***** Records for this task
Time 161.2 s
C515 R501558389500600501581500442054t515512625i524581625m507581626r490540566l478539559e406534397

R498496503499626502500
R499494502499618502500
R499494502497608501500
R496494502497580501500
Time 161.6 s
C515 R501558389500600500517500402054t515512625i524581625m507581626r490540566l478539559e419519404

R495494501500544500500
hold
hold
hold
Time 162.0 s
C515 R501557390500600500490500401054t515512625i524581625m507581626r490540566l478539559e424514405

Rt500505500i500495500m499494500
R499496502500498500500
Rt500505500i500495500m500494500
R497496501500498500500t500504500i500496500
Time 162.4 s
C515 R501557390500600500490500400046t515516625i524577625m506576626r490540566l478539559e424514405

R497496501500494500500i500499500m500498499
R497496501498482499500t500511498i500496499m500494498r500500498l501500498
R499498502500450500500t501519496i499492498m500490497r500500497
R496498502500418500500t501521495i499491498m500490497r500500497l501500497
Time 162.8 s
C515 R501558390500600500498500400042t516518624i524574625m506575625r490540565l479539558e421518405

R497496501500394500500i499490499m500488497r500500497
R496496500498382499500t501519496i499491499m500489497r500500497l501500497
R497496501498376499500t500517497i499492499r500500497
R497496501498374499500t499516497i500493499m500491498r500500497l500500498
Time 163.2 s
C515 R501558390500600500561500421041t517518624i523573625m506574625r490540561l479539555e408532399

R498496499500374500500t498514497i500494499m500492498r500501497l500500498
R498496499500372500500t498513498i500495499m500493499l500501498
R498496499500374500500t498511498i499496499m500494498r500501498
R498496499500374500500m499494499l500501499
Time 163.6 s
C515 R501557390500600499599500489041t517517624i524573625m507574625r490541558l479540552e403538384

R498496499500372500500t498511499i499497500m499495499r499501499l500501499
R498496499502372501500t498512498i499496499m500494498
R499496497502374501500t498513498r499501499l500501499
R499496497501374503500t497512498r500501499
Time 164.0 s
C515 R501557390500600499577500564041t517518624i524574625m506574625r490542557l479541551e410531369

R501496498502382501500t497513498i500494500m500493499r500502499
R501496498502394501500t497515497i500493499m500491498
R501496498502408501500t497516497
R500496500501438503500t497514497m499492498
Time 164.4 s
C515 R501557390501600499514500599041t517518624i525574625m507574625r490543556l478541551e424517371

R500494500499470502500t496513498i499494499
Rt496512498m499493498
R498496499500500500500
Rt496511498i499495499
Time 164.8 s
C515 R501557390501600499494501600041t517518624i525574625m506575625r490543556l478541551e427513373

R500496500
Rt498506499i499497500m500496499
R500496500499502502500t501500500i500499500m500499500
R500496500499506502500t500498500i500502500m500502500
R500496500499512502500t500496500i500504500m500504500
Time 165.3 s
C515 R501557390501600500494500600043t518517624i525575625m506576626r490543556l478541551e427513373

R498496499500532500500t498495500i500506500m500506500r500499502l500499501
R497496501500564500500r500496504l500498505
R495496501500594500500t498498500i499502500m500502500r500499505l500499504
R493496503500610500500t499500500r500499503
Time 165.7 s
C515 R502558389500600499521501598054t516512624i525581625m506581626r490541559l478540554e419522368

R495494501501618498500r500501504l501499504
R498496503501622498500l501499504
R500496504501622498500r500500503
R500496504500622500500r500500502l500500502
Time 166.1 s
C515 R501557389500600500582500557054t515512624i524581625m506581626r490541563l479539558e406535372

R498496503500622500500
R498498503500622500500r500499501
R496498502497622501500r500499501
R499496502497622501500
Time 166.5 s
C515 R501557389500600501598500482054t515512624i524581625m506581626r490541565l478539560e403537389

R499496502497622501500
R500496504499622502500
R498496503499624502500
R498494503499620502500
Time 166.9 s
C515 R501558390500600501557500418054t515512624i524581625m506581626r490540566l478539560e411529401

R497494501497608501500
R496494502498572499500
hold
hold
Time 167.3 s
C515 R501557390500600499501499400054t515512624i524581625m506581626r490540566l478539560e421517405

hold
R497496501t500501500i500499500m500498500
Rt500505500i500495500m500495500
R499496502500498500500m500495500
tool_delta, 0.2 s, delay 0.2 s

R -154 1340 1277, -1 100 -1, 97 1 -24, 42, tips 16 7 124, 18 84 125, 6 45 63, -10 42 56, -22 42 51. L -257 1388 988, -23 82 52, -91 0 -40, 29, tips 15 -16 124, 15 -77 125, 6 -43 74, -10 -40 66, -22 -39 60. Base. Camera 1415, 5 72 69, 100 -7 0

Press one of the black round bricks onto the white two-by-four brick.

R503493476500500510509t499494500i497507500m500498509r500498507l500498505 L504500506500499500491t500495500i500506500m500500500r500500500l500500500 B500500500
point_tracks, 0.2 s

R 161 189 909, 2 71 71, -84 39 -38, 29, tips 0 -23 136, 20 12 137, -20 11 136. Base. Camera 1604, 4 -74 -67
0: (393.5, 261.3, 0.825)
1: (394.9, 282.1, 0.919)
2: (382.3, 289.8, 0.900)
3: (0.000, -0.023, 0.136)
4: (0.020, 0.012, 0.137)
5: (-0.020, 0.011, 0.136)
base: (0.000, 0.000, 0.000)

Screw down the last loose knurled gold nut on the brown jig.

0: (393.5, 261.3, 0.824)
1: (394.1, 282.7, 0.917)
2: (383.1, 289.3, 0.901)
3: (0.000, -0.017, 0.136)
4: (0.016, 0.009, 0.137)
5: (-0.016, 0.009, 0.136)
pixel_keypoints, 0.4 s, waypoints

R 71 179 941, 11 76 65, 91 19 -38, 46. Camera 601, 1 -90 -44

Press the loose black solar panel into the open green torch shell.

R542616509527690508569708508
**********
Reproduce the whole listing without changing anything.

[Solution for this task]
Time 161.2 s
C515 R501558389500600501581500442054t515512625i524581625m507581626r490540566l478539559e406534397

R498496503499626502500
R499494502499618502500
R499494502497608501500
R496494502497580501500
Time 161.6 s
C515 R501558389500600500517500402054t515512625i524581625m507581626r490540566l478539559e419519404

R495494501500544500500
hold
hold
hold
Time 162.0 s
C515 R501557390500600500490500401054t515512625i524581625m507581626r490540566l478539559e424514405

Rt500505500i500495500m499494500
R499496502500498500500
Rt500505500i500495500m500494500
R497496501500498500500t500504500i500496500
Time 162.4 s
C515 R501557390500600500490500400046t515516625i524577625m506576626r490540566l478539559e424514405

R497496501500494500500i500499500m500498499
R497496501498482499500t500511498i500496499m500494498r500500498l501500498
R499498502500450500500t501519496i499492498m500490497r500500497
R496498502500418500500t501521495i499491498m500490497r500500497l501500497
Time 162.8 s
C515 R501558390500600500498500400042t516518624i524574625m506575625r490540565l479539558e421518405

R497496501500394500500i499490499m500488497r500500497
R496496500498382499500t501519496i499491499m500489497r500500497l501500497
R497496501498376499500t500517497i499492499r500500497
R497496501498374499500t499516497i500493499m500491498r500500497l500500498
Time 163.2 s
C515 R501558390500600500561500421041t517518624i523573625m506574625r490540561l479539555e408532399

R498496499500374500500t498514497i500494499m500492498r500501497l500500498
R498496499500372500500t498513498i500495499m500493499l500501498
R498496499500374500500t498511498i499496499m500494498r500501498
R498496499500374500500m499494499l500501499
Time 163.6 s
C515 R501557390500600499599500489041t517517624i524573625m507574625r490541558l479540552e403538384

R498496499500372500500t498511499i499497500m499495499r499501499l500501499
R498496499502372501500t498512498i499496499m500494498
R499496497502374501500t498513498r499501499l500501499
R499496497501374503500t497512498r500501499
Time 164.0 s
C515 R501557390500600499577500564041t517518624i524574625m506574625r490542557l479541551e410531369

R501496498502382501500t497513498i500494500m500493499r500502499
R501496498502394501500t497515497i500493499m500491498
R501496498502408501500t497516497
R500496500501438503500t497514497m499492498
Time 164.4 s
C515 R501557390501600499514500599041t517518624i525574625m507574625r490543556l478541551e424517371

R500494500499470502500t496513498i499494499
Rt496512498m499493498
R498496499500500500500
Rt496511498i499495499
Time 164.8 s
C515 R501557390501600499494501600041t517518624i525574625m506575625r490543556l478541551e427513373

R500496500
Rt498506499i499497500m500496499
R500496500499502502500t501500500i500499500m500499500
R500496500499506502500t500498500i500502500m500502500
R500496500499512502500t500496500i500504500m500504500
Time 165.3 s
C515 R501557390501600500494500600043t518517624i525575625m506576626r490543556l478541551e427513373

R498496499500532500500t498495500i500506500m500506500r500499502l500499501
R497496501500564500500r500496504l500498505
R495496501500594500500t498498500i499502500m500502500r500499505l500499504
R493496503500610500500t499500500r500499503
Time 165.7 s
C515 R502558389500600499521501598054t516512624i525581625m506581626r490541559l478540554e419522368

R495494501501618498500r500501504l501499504
R498496503501622498500l501499504
R500496504501622498500r500500503
R500496504500622500500r500500502l500500502
Time 166.1 s
C515 R501557389500600500582500557054t515512624i524581625m506581626r490541563l479539558e406535372

R498496503500622500500
R498498503500622500500r500499501
R496498502497622501500r500499501
R499496502497622501500
Time 166.5 s
C515 R501557389500600501598500482054t515512624i524581625m506581626r490541565l478539560e403537389

R499496502497622501500
R500496504499622502500
R498496503499624502500
R498494503499620502500
Time 166.9 s
C515 R501558390500600501557500418054t515512624i524581625m506581626r490540566l478539560e411529401

R497494501497608501500
R496494502498572499500
hold
hold
Time 167.3 s
C515 R501557390500600499501499400054t515512624i524581625m506581626r490540566l478539560e421517405

hold
R497496501t500501500i500499500m500498500
Rt500505500i500495500m500495500
R499496502500498500500m500495500
tool_delta, 0.2 s, delay 0.2 s

R -154 1340 1277, -1 100 -1, 97 1 -24, 42, tips 16 7 124, 18 84 125, 6 45 63, -10 42 56, -22 42 51. L -257 1388 988, -23 82 52, -91 0 -40, 29, tips 15 -16 124, 15 -77 125, 6 -43 74, -10 -40 66, -22 -39 60. Base. Camera 1415, 5 72 69, 100 -7 0

Press one of the black round bricks onto the white two-by-four brick.

R503493476500500510509t499494500i497507500m500498509r500498507l500498505 L504500506500499500491t500495500i500506500m500500500r500500500l500500500 B500500500
point_tracks, 0.2 s

R 161 189 909, 2 71 71, -84 39 -38, 29, tips 0 -23 136, 20 12 137, -20 11 136. Base. Camera 1604, 4 -74 -67
0: (393.5, 261.3, 0.825)
1: (394.9, 282.1, 0.919)
2: (382.3, 289.8, 0.900)
3: (0.000, -0.023, 0.136)
4: (0.020, 0.012, 0.137)
5: (-0.020, 0.011, 0.136)
base: (0.000, 0.000, 0.000)

Screw down the last loose knurled gold nut on the brown jig.

0: (393.5, 261.3, 0.824)
1: (394.1, 282.7, 0.917)
2: (383.1, 289.3, 0.901)
3: (0.000, -0.017, 0.136)
4: (0.016, 0.009, 0.137)
5: (-0.016, 0.009, 0.136)
pixel_keypoints, 0.4 s, waypoints

R 71 179 941, 11 76 65, 91 19 -38, 46. Camera 601, 1 -90 -44

Press the loose black solar panel into the open green torch shell.

R542616509527690508569708508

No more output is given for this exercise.